Why didn't I know this? Why hadn't Jacob told me? "And what happens if a ghost's soul is removed?"
"You don't know?" I shook my head and he pushed his glasses up his nose. "Well it ceases to exist at all, in any realm," he said. "It has no energy, no cognitive abilities. It becomes...nothing."
Oh. No. To become nothing would be, well, a fate worse than death to use a cliché.
"So your friend Jacob must be careful," he added.
"Yes," I said weakly. "Extremely." This information put Jacob's involvement into an entirely different context-this assignment could destroy him.
"Now, that's all I know. Shall we each find a book and begin?"
We spent the next three hours looking through books, making notes and cross-checking facts. Jacob didn't return but I didn't mind. I suspect I would have found it difficult to concentrate with him in the room. He was rather distracting. George and I worked quietly until a footman interrupted us with lunch, which George had requested to be served in the library.
"What's he like?" George asked, in between bites of warm ham. "Jacob Beaufort's ghost, I mean."

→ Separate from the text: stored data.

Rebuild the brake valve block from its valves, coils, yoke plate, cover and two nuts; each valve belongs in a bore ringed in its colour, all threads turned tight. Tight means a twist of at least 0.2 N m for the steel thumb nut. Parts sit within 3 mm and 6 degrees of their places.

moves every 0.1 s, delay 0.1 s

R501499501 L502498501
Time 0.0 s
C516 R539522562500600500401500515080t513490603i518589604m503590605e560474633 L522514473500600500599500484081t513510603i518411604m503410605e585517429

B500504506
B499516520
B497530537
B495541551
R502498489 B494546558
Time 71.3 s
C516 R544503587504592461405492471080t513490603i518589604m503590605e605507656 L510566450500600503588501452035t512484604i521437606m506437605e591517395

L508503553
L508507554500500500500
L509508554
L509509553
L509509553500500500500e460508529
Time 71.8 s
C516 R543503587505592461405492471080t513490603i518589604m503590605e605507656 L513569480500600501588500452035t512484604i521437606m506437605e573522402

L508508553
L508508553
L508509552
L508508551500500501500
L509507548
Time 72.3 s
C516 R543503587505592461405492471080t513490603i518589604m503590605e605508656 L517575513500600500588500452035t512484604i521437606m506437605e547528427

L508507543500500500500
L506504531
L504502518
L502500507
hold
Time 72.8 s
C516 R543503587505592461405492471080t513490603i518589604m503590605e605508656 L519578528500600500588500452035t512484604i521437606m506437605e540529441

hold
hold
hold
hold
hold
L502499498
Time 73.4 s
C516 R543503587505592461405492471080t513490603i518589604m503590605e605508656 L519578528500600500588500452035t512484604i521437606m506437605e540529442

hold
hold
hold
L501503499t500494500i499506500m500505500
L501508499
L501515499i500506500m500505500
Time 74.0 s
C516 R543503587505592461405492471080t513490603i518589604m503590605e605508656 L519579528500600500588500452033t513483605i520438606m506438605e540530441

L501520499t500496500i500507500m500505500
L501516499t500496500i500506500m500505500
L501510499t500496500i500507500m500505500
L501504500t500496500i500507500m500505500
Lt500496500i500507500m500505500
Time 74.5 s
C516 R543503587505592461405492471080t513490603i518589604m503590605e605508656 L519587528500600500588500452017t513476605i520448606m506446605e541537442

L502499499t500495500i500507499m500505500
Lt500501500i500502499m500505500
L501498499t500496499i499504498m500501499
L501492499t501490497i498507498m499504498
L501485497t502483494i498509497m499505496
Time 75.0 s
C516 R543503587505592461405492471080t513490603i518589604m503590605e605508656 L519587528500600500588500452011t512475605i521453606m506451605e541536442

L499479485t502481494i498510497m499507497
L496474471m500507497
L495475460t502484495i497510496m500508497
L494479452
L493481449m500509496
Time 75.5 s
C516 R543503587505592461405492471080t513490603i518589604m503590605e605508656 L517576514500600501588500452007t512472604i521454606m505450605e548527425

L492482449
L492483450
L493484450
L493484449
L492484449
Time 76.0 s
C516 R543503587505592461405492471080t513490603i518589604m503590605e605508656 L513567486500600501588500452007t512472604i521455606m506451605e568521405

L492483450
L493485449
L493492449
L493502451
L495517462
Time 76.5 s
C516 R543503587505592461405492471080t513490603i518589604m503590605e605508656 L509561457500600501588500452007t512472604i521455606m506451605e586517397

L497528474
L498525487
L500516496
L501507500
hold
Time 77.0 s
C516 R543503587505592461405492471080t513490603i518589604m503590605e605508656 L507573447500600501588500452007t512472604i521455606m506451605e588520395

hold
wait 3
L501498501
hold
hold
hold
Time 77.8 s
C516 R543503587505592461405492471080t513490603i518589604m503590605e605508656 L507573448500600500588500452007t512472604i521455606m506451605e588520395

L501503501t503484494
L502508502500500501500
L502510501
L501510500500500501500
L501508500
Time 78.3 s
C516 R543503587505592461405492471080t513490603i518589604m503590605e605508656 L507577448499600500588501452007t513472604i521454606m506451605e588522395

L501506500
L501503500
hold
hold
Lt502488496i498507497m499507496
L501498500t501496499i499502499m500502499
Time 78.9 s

I paused, the fork half way to my mouth. Jacob was handsome, magnificent, intriguing and compelling. I found it hard not to look at him when he was in my presence, and hard not to think about him when he wasn't. "He seems nice," was all I said. Gushing about a ghost, particularly to a man, seemed foolish. It was times like this I wish I had a female friend of my own age to talk to. Celia wasn't quite the understanding type when it came to discussing men, dead or alive, unless it was with a view to matrimony and even then she would want me to temper my descriptions. "I was surprised when you said Jacob didn't really notice people at school though," I said. "He seems very aware of others." He'd definitely noticed me. My face still burned just thinking about his intense stares.
George shrugged. "Perhaps he's changed since his death. I hardly knew him but I do know that his awareness of others did not extend to those outside his circle. How did he die, by the way?"
"I was hoping you could tell me. We haven't discussed it and I don't want to ask...just in case." I put my fork down, no longer hungry. It had just struck me that I'd hit on the reason why Jacob was so solid, so real to me-perhaps he'd taken his own life. I'd never met a ghost who had, so maybe solidness was a characteristic of those spirits. I swallowed past the lump lodged in my throat. The thought was so awful I didn't want to think about it let alone voice it.